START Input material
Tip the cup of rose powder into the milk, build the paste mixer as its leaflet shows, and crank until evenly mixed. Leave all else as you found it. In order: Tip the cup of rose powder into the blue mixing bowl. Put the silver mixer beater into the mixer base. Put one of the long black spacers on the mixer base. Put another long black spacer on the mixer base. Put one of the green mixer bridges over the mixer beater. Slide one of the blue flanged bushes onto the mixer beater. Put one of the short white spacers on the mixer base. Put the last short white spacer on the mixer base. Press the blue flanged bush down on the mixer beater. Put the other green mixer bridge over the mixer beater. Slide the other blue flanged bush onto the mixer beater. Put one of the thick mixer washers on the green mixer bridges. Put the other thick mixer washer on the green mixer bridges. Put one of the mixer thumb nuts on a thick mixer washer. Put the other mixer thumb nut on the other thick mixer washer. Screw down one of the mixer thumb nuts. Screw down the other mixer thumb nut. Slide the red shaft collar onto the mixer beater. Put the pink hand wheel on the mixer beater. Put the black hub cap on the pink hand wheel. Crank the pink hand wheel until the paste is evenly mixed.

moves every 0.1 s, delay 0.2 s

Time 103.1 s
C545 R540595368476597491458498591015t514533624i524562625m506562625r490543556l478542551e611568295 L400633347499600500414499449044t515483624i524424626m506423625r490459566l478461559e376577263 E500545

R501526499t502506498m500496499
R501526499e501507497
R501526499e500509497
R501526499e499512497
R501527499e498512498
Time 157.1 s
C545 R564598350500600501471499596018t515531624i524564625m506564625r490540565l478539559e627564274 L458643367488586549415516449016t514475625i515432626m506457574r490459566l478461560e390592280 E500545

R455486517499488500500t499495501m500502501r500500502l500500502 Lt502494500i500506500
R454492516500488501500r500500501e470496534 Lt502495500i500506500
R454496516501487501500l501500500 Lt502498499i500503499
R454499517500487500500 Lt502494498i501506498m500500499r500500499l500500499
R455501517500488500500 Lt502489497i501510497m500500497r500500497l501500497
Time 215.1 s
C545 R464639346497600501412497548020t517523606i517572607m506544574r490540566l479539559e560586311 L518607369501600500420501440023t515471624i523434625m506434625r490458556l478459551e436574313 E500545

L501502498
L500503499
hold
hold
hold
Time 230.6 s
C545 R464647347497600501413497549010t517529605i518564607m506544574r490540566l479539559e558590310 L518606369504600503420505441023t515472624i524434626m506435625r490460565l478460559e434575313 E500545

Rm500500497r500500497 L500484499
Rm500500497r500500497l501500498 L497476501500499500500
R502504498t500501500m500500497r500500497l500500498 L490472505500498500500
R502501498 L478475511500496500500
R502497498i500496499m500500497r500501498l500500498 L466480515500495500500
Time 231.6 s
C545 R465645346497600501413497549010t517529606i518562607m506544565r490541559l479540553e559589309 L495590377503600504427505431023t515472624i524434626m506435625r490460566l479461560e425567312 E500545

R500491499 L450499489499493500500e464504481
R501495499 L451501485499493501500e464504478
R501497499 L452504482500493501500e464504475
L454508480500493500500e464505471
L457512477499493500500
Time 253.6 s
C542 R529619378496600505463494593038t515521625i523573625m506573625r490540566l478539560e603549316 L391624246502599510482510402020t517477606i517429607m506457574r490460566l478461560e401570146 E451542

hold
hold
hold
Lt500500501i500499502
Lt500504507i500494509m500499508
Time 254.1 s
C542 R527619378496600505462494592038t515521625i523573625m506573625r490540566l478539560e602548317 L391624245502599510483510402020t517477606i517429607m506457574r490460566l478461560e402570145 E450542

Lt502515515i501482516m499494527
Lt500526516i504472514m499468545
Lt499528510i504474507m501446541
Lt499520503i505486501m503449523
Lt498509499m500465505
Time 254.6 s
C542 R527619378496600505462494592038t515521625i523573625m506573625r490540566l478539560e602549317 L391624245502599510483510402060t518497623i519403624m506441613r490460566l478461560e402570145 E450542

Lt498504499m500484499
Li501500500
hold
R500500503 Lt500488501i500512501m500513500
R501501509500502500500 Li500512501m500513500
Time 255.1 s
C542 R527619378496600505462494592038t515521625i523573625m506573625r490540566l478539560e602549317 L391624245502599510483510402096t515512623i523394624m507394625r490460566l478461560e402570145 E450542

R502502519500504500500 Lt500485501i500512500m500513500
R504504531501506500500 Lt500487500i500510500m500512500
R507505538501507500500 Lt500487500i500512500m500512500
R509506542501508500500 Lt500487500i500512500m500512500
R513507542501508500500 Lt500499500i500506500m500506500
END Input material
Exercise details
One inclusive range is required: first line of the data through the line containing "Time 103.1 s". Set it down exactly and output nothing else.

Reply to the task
Tip the cup of rose powder into the milk, build the paste mixer as its leaflet shows, and crank until evenly mixed. Leave all else as you found it. In order: Tip the cup of rose powder into the blue mixing bowl. Put the silver mixer beater into the mixer base. Put one of the long black spacers on the mixer base. Put another long black spacer on the mixer base. Put one of the green mixer bridges over the mixer beater. Slide one of the blue flanged bushes onto the mixer beater. Put one of the short white spacers on the mixer base. Put the last short white spacer on the mixer base. Press the blue flanged bush down on the mixer beater. Put the other green mixer bridge over the mixer beater. Slide the other blue flanged bush onto the mixer beater. Put one of the thick mixer washers on the green mixer bridges. Put the other thick mixer washer on the green mixer bridges. Put one of the mixer thumb nuts on a thick mixer washer. Put the other mixer thumb nut on the other thick mixer washer. Screw down one of the mixer thumb nuts. Screw down the other mixer thumb nut. Slide the red shaft collar onto the mixer beater. Put the pink hand wheel on the mixer beater. Put the black hub cap on the pink hand wheel. Crank the pink hand wheel until the paste is evenly mixed.

moves every 0.1 s, delay 0.2 s

Time 103.1 s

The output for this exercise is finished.